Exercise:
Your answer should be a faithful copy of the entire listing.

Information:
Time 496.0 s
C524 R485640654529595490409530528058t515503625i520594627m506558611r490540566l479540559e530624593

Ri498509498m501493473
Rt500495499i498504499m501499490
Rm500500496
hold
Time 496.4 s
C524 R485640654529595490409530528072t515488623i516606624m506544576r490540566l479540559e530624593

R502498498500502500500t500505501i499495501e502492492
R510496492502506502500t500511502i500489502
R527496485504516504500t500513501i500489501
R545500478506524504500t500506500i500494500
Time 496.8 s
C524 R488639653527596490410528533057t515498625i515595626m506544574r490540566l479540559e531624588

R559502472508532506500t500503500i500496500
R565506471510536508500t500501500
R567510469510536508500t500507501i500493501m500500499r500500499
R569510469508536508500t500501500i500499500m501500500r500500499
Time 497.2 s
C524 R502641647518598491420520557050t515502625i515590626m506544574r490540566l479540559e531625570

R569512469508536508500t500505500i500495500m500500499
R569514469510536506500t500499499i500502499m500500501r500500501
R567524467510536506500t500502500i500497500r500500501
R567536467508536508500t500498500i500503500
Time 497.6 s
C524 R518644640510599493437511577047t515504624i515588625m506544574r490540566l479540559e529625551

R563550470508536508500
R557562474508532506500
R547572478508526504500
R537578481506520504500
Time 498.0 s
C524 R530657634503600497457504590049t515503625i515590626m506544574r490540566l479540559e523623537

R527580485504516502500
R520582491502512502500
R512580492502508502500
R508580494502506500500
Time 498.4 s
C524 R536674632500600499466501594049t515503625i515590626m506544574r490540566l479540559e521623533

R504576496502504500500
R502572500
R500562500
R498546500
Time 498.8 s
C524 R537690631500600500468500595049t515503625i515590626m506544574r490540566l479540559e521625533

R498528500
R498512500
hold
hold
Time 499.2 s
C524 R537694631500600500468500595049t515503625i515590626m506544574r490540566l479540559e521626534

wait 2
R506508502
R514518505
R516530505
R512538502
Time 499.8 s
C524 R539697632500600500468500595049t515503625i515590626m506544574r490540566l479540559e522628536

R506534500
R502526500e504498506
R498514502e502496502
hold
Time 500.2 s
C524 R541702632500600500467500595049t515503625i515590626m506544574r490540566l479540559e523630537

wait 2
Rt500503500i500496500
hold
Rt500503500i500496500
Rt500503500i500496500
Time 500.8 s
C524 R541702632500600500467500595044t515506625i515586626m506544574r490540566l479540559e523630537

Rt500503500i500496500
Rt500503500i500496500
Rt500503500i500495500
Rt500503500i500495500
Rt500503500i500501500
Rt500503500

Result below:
Time 496.0 s
C524 R485640654529595490409530528058t515503625i520594627m506558611r490540566l479540559e530624593

Ri498509498m501493473
Rt500495499i498504499m501499490
Rm500500496
hold
Time 496.4 s
C524 R485640654529595490409530528072t515488623i516606624m506544576r490540566l479540559e530624593

R502498498500502500500t500505501i499495501e502492492
R510496492502506502500t500511502i500489502
R527496485504516504500t500513501i500489501
R545500478506524504500t500506500i500494500
Time 496.8 s
C524 R488639653527596490410528533057t515498625i515595626m506544574r490540566l479540559e531624588

R559502472508532506500t500503500i500496500
R565506471510536508500t500501500
R567510469510536508500t500507501i500493501m500500499r500500499
R569510469508536508500t500501500i500499500m501500500r500500499
Time 497.2 s
C524 R502641647518598491420520557050t515502625i515590626m506544574r490540566l479540559e531625570

R569512469508536508500t500505500i500495500m500500499
R569514469510536506500t500499499i500502499m500500501r500500501
R567524467510536506500t500502500i500497500r500500501
R567536467508536508500t500498500i500503500
Time 497.6 s
C524 R518644640510599493437511577047t515504624i515588625m506544574r490540566l479540559e529625551

R563550470508536508500
R557562474508532506500
R547572478508526504500
R537578481506520504500
Time 498.0 s
C524 R530657634503600497457504590049t515503625i515590626m506544574r490540566l479540559e523623537

R527580485504516502500
R520582491502512502500
R512580492502508502500
R508580494502506500500
Time 498.4 s
C524 R536674632500600499466501594049t515503625i515590626m506544574r490540566l479540559e521623533

R504576496502504500500
R502572500
R500562500
R498546500
Time 498.8 s
C524 R537690631500600500468500595049t515503625i515590626m506544574r490540566l479540559e521625533

R498528500
R498512500
hold
hold
Time 499.2 s
C524 R537694631500600500468500595049t515503625i515590626m506544574r490540566l479540559e521626534

wait 2
R506508502
R514518505
R516530505
R512538502
Time 499.8 s
C524 R539697632500600500468500595049t515503625i515590626m506544574r490540566l479540559e522628536

R506534500
R502526500e504498506
R498514502e502496502
hold
Time 500.2 s
C524 R541702632500600500467500595049t515503625i515590626m506544574r490540566l479540559e523630537

wait 2
Rt500503500i500496500
hold
Rt500503500i500496500
Rt500503500i500496500
Time 500.8 s
C524 R541702632500600500467500595044t515506625i515586626m506544574r490540566l479540559e523630537

Rt500503500i500496500
Rt500503500i500496500
Rt500503500i500495500
Rt500503500i500495500
Rt500503500i500501500
Rt500503500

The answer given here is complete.